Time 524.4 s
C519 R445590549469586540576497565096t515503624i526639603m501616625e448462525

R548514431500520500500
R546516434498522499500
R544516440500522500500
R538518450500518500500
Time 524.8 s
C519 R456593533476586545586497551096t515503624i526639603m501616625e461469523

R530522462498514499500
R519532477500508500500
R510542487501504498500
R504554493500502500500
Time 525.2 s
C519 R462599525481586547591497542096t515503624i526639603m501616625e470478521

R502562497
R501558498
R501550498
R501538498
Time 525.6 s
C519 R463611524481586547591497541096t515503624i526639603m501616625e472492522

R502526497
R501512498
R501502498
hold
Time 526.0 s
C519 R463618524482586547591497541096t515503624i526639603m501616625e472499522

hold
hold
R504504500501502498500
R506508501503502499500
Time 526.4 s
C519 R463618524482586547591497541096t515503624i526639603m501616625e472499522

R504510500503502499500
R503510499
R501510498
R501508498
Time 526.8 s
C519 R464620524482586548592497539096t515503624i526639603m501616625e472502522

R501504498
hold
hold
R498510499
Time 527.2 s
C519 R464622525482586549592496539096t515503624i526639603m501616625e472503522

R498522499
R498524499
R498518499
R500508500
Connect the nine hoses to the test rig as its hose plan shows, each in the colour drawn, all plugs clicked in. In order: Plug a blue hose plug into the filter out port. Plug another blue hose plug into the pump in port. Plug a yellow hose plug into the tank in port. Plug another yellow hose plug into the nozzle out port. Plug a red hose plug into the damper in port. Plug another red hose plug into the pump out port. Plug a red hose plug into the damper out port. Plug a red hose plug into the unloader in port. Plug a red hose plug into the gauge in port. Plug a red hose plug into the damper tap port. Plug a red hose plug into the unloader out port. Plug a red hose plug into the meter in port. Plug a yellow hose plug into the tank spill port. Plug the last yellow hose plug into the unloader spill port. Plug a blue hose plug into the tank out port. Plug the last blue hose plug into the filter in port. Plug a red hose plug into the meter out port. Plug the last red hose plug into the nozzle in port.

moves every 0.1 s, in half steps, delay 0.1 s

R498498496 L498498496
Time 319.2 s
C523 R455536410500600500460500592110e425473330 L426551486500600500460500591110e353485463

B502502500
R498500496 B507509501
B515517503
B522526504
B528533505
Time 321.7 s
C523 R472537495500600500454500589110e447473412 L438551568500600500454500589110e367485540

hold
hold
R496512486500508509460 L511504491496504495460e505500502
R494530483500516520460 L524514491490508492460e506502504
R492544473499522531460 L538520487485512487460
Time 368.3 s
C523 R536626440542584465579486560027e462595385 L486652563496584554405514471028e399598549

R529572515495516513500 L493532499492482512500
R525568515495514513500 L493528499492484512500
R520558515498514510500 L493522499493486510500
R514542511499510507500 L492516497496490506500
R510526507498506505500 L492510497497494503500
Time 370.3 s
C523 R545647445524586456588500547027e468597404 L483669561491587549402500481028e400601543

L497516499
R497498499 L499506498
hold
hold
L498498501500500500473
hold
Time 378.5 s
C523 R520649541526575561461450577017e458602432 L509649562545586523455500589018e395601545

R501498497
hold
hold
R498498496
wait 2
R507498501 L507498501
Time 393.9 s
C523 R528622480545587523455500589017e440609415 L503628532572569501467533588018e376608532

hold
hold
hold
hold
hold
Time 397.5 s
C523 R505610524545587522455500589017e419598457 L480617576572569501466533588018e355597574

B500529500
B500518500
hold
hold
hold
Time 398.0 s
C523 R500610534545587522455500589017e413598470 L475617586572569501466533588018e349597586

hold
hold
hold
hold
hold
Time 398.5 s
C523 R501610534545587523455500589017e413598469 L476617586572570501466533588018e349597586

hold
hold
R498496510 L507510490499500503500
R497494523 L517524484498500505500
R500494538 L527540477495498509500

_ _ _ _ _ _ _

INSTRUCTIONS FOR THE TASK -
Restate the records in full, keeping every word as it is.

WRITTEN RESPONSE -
Time 524.4 s
C519 R445590549469586540576497565096t515503624i526639603m501616625e448462525

R548514431500520500500
R546516434498522499500
R544516440500522500500
R538518450500518500500
Time 524.8 s
C519 R456593533476586545586497551096t515503624i526639603m501616625e461469523

R530522462498514499500
R519532477500508500500
R510542487501504498500
R504554493500502500500
Time 525.2 s
C519 R462599525481586547591497542096t515503624i526639603m501616625e470478521

R502562497
R501558498
R501550498
R501538498
Time 525.6 s
C519 R463611524481586547591497541096t515503624i526639603m501616625e472492522

R502526497
R501512498
R501502498
hold
Time 526.0 s
C519 R463618524482586547591497541096t515503624i526639603m501616625e472499522

hold
hold
R504504500501502498500
R506508501503502499500
Time 526.4 s
C519 R463618524482586547591497541096t515503624i526639603m501616625e472499522

R504510500503502499500
R503510499
R501510498
R501508498
Time 526.8 s
C519 R464620524482586548592497539096t515503624i526639603m501616625e472502522

R501504498
hold
hold
R498510499
Time 527.2 s
C519 R464622525482586549592496539096t515503624i526639603m501616625e472503522

R498522499
R498524499
R498518499
R500508500
Connect the nine hoses to the test rig as its hose plan shows, each in the colour drawn, all plugs clicked in. In order: Plug a blue hose plug into the filter out port. Plug another blue hose plug into the pump in port. Plug a yellow hose plug into the tank in port. Plug another yellow hose plug into the nozzle out port. Plug a red hose plug into the damper in port. Plug another red hose plug into the pump out port. Plug a red hose plug into the damper out port. Plug a red hose plug into the unloader in port. Plug a red hose plug into the gauge in port. Plug a red hose plug into the damper tap port. Plug a red hose plug into the unloader out port. Plug a red hose plug into the meter in port. Plug a yellow hose plug into the tank spill port. Plug the last yellow hose plug into the unloader spill port. Plug a blue hose plug into the tank out port. Plug the last blue hose plug into the filter in port. Plug a red hose plug into the meter out port. Plug the last red hose plug into the nozzle in port.

moves every 0.1 s, in half steps, delay 0.1 s

R498498496 L498498496
Time 319.2 s
C523 R455536410500600500460500592110e425473330 L426551486500600500460500591110e353485463

B502502500
R498500496 B507509501
B515517503
B522526504
B528533505
Time 321.7 s
C523 R472537495500600500454500589110e447473412 L438551568500600500454500589110e367485540

hold
hold
R496512486500508509460 L511504491496504495460e505500502
R494530483500516520460 L524514491490508492460e506502504
R492544473499522531460 L538520487485512487460
Time 368.3 s
C523 R536626440542584465579486560027e462595385 L486652563496584554405514471028e399598549

R529572515495516513500 L493532499492482512500
R525568515495514513500 L493528499492484512500
R520558515498514510500 L493522499493486510500
R514542511499510507500 L492516497496490506500
R510526507498506505500 L492510497497494503500
Time 370.3 s
C523 R545647445524586456588500547027e468597404 L483669561491587549402500481028e400601543

L497516499
R497498499 L499506498
hold
hold
L498498501500500500473
hold
Time 378.5 s
C523 R520649541526575561461450577017e458602432 L509649562545586523455500589018e395601545

R501498497
hold
hold
R498498496
wait 2
R507498501 L507498501
Time 393.9 s
C523 R528622480545587523455500589017e440609415 L503628532572569501467533588018e376608532

hold
hold
hold
hold
hold
Time 397.5 s
C523 R505610524545587522455500589017e419598457 L480617576572569501466533588018e355597574

B500529500
B500518500
hold
hold
hold
Time 398.0 s
C523 R500610534545587522455500589017e413598470 L475617586572569501466533588018e349597586

hold
hold
hold
hold
hold
Time 398.5 s
C523 R501610534545587523455500589017e413598469 L476617586572570501466533588018e349597586

hold
hold
R498496510 L507510490499500503500
R497494523 L517524484498500505500
R500494538 L527540477495498509500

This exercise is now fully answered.